What We Built and Why — Inside AISA's Assessment Architecture

A look inside AISA's dual-track conversational assessment: how the facilitator and evaluator work together, why conversations beat tests, and what the evidence trail actually shows.

By AISA Team··5 min read
architecturemethodologyassessmentscoring

Why We Built a Conversation, Not a Test

When we set out to assess AI proficiency, the first question was format. Multiple-choice tests exist for everything — why not AI skills?

The answer became obvious within a week of prototyping. We wrote 50 MCQ questions about AI concepts: prompt engineering techniques, model architecture basics, tool selection principles. Then we tested them on a small group that included both genuine AI practitioners and people who had spent 30 minutes reading blog posts about AI. The blog-post readers scored nearly as well as the practitioners. Recognition and proficiency are different cognitive skills, and MCQs can only test the first one.

So we built a conversation instead.

The Dual-Track Architecture

AISA uses two separate AI systems for each assessment, and they never talk to each other during the session.

Track A is the facilitator. It conducts a 25-minute adaptive conversation with the candidate. It asks questions, follows up on interesting answers, probes areas of weakness, and adjusts difficulty based on demonstrated skill level. Track A's job is to elicit the richest possible evidence of how someone actually thinks about and works with AI. It does not score anything.

Track B is the evaluator. It receives the full conversation transcript and independently scores every response against 11 criteria across 5 dimensions. Track B never interacts with the candidate. It scores based on observed evidence: what the candidate said, what reasoning they demonstrated, and what behaviors they exhibited.

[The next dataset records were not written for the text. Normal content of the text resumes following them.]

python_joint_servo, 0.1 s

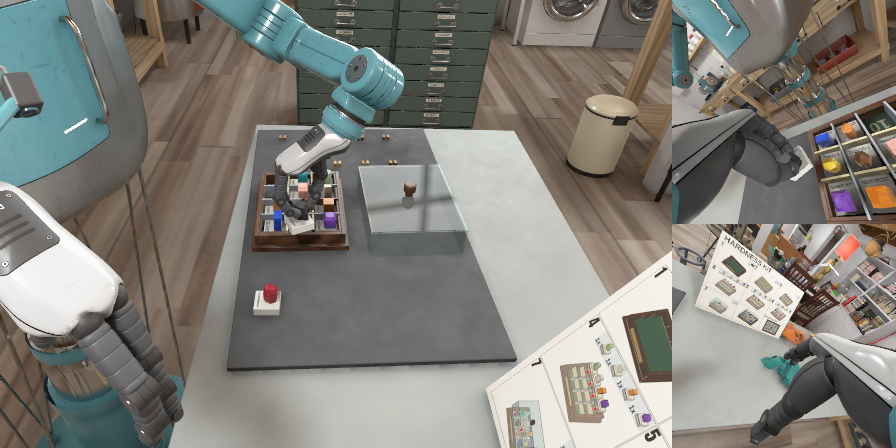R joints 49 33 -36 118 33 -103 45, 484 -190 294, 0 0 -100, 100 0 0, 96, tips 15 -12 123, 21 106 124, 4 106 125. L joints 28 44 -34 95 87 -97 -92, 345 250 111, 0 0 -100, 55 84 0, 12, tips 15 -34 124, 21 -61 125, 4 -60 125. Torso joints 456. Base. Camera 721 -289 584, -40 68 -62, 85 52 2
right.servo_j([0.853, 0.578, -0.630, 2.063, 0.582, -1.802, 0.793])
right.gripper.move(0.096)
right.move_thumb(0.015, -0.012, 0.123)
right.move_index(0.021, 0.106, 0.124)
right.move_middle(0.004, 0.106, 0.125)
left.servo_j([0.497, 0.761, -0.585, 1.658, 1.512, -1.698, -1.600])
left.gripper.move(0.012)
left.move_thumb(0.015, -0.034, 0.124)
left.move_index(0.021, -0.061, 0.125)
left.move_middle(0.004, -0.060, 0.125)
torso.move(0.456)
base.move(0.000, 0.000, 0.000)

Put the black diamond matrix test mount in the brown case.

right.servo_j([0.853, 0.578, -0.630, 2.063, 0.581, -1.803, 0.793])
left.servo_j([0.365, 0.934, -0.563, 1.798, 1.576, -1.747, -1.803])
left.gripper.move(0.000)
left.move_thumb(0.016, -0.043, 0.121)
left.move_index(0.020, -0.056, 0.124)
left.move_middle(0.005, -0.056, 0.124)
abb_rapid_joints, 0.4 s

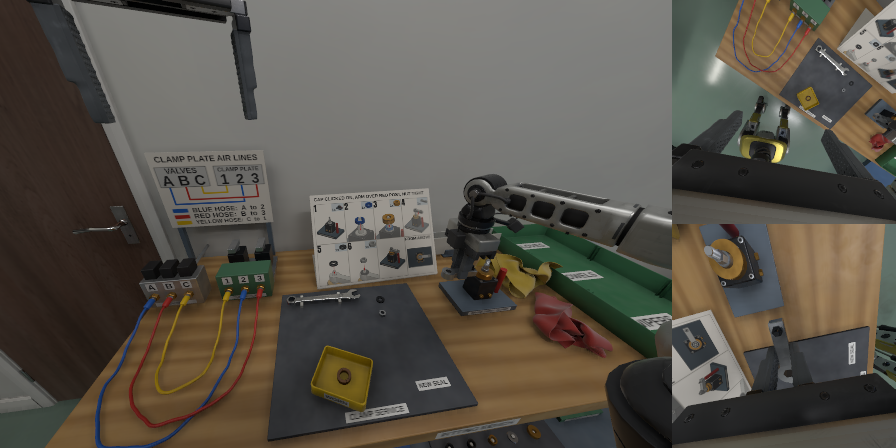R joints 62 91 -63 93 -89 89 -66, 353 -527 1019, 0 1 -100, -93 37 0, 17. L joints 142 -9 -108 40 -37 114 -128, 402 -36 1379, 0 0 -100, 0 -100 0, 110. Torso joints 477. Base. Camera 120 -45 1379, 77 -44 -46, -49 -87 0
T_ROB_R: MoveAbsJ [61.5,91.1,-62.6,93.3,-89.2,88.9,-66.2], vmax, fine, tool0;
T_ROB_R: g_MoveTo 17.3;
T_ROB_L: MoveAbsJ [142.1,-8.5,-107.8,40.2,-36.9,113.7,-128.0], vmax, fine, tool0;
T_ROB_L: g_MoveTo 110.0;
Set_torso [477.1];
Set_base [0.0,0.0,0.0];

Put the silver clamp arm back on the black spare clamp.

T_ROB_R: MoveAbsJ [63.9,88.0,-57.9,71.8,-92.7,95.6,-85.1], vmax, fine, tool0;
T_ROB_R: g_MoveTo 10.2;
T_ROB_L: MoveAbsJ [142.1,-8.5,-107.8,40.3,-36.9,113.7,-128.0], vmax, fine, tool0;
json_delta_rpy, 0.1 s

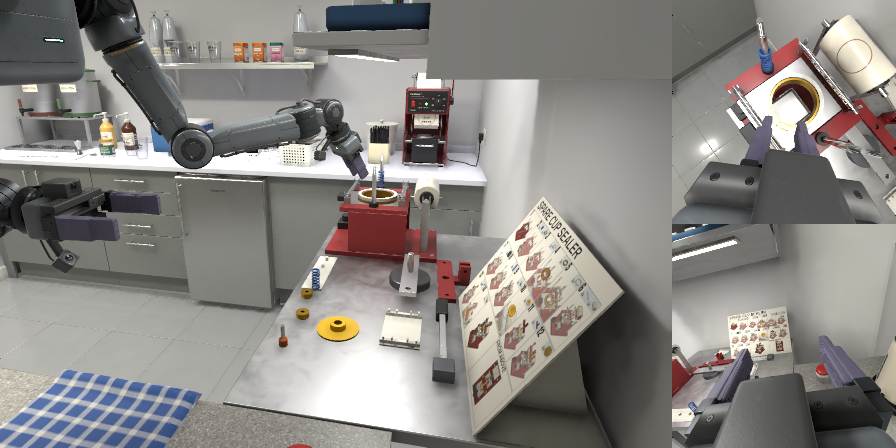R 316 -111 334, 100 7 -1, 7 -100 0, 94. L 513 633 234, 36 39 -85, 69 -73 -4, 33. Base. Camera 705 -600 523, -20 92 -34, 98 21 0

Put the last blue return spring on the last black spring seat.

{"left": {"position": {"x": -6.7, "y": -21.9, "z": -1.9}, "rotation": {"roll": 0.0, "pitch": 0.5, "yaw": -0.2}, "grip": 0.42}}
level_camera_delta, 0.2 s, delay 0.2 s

This separation matters because it eliminates the tension between making the candidate comfortable and maintaining scoring rigor. Track A can be encouraging and conversational. Track B can be ruthlessly analytical. Neither compromises the other.

The Five Dimensions

Every assessment produces scores across five dimensions, each weighted to reflect its impact on real-world AI-assisted work:

  • Prompting & Communication (23%) — Can they communicate effectively with AI systems? Not template memorization, but intentional, adaptive communication.
  • Critical Thinking (22%) — Can they evaluate AI outputs with rigor? Do they know when to trust and when to verify?
  • Technical Understanding (20%) — Do they have a working mental model of how AI systems behave? Not academic depth, but useful intuition.
  • Workflow & Application (25%) — Have they integrated AI into structured, repeatable workflows? This is the highest-weighted dimension because it is where value is created.
  • Safety & Responsibility (10%) — Do they consider failure modes, data privacy, and ethical implications? A threshold dimension — low scores here are disqualifying regardless of other strengths.

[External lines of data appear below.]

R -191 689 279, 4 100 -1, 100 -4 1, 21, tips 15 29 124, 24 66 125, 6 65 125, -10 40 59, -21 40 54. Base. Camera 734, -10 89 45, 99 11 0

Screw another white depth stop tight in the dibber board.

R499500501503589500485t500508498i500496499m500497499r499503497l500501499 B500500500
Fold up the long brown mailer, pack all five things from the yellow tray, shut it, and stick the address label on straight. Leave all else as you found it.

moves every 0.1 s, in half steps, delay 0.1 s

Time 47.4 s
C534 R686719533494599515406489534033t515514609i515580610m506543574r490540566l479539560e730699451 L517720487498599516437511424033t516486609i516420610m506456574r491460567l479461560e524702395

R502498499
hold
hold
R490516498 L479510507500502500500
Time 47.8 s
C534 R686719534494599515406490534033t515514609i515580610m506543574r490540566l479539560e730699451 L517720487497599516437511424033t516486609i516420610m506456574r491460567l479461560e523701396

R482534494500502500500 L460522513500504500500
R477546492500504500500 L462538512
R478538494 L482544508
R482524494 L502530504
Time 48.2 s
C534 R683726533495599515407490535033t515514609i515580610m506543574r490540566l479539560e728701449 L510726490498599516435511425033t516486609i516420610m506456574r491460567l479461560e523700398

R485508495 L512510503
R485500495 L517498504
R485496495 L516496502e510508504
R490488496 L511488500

Each dimension contains two or three criteria, for a total of 11 scored independently on a 1–10 scale. Scores map to five proficiency bands: Novice (1–2), Developing (3–4), Competent (5–6), Proficient (7–8), Expert (9–10).

For a complete breakdown of what each criterion measures at each level, see The AISA Rubric.

What Makes the Conversation Adaptive

Track A does not follow a fixed script. It adapts based on what the candidate demonstrates.

If a developer shows strong prompt engineering early, Track A shifts to harder territory: context window management, multi-step workflows, edge case handling. If a product manager mentions safety considerations unprompted, Track A probes the depth of that awareness instead of asking introductory safety questions.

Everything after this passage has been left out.